March 27, 2024, 11:00 AM - 12:00 PM
Location:
Conference Room 301
Rutgers University
CoRE Building
96 Frelinghuysen Road
Piscataway, NJ 08854
Chengyuan Deng, Rutgers University
The hereditary discrepancy of a set system is a quantitative measure of the pseudorandom properties of the system. Roughly speaking, hereditary discrepancy measures how well one can 2-color the elements of the system so that each set contains approximately the same number of elements of each color. In this work, we study the upper and lower bounds on the hereditary discrepancy of set systems of unique shortest paths in graphs.

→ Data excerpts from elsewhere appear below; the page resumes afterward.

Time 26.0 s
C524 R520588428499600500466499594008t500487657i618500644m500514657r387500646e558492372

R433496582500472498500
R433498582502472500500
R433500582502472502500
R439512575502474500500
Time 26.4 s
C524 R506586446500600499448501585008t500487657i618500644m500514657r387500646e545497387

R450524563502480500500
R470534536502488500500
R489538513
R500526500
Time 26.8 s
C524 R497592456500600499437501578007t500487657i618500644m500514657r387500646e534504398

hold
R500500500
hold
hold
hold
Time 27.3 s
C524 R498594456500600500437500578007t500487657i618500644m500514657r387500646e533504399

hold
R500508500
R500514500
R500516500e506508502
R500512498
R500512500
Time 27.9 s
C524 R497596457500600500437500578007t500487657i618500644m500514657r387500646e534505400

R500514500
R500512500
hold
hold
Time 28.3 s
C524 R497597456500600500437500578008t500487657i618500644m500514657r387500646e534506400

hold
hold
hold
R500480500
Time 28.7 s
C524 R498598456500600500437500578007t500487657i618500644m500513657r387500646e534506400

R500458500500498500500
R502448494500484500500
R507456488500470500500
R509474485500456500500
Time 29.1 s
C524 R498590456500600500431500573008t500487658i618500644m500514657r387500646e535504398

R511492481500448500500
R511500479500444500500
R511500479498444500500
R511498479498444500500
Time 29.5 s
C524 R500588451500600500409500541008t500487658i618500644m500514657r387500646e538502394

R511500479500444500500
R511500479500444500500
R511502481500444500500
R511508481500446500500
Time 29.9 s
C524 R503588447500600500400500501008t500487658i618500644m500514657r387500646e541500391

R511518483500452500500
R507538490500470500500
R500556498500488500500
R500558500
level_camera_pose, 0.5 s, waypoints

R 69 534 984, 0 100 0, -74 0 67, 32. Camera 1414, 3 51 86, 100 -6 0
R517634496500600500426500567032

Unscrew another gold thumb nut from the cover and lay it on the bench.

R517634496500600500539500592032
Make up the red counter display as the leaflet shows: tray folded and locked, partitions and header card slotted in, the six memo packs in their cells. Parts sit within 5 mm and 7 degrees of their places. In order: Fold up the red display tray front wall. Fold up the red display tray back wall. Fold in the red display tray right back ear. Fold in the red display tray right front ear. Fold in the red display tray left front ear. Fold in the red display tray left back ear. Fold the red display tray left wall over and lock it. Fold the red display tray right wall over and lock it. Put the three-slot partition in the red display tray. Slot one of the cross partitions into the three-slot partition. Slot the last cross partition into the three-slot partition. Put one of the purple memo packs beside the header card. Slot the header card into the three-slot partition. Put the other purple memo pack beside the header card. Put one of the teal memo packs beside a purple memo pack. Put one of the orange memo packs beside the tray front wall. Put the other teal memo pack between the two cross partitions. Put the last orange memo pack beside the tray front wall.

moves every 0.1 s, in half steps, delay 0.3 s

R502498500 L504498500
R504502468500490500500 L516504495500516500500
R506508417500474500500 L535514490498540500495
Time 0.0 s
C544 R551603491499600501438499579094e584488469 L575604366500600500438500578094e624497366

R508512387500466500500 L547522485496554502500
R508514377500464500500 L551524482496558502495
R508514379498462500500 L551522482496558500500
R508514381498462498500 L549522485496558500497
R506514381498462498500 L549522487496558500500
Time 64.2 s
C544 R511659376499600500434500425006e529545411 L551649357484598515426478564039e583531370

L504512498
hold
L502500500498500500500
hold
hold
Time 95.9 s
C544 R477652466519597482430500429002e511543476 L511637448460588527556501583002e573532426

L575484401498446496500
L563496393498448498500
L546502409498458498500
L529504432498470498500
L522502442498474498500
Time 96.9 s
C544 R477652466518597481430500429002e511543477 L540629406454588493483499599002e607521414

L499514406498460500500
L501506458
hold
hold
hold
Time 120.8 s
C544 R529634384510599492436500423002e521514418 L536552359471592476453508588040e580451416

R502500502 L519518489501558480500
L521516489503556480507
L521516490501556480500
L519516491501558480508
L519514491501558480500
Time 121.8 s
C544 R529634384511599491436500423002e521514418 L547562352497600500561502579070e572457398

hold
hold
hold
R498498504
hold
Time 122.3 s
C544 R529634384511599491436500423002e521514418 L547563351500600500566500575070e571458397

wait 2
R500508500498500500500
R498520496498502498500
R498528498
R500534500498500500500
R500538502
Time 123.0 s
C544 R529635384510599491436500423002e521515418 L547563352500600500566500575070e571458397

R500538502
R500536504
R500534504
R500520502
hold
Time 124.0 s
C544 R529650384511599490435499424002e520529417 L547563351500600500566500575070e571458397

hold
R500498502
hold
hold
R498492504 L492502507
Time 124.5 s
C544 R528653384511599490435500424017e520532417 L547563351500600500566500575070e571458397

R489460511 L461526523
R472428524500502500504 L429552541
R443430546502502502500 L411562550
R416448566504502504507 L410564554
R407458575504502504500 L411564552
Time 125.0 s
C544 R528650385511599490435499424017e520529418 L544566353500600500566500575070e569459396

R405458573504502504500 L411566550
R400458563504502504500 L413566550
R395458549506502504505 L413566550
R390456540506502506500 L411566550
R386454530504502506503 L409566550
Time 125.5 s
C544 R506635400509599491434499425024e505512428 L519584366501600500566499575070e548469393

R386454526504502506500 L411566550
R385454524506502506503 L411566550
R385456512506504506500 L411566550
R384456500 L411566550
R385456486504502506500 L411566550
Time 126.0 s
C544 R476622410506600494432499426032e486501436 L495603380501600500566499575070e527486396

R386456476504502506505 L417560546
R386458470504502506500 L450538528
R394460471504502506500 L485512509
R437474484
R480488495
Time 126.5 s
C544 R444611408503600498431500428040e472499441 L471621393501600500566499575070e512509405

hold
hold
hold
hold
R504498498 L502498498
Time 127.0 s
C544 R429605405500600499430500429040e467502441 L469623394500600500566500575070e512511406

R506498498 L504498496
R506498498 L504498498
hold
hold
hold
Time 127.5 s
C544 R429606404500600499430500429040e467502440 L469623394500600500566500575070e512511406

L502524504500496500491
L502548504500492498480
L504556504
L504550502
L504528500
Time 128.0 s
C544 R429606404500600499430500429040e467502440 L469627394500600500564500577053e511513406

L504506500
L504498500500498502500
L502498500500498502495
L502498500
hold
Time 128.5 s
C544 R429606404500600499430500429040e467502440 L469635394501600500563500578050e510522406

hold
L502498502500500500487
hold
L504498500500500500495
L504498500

We show that any system of unique shortest paths in an undirected weighted graph has hereditary discrepancy $O(n^{1/4})$, and we construct lower bound examples demonstrating that this bound is tight up to polylog (n) factors, which holds even for planar graphs and bipartite graphs. We also show similar bounds on (non-hereditary) discrepancy in the setting of directed graphs. As applications, we improve the lower bound on the additive error for differentially-private all pairs shortest distances from $Omega(n^{1/6})$ [Chen et al.~SODA 23] to $tilde{Omega}(n^{1/4})$, and we improve the lower bound on additive error for the differentially-private all sets range queries problem to $tilde{Omega}(n^{1/4})$, which is tight up to $polylog (n)$ factors [Deng et al. WADS 23].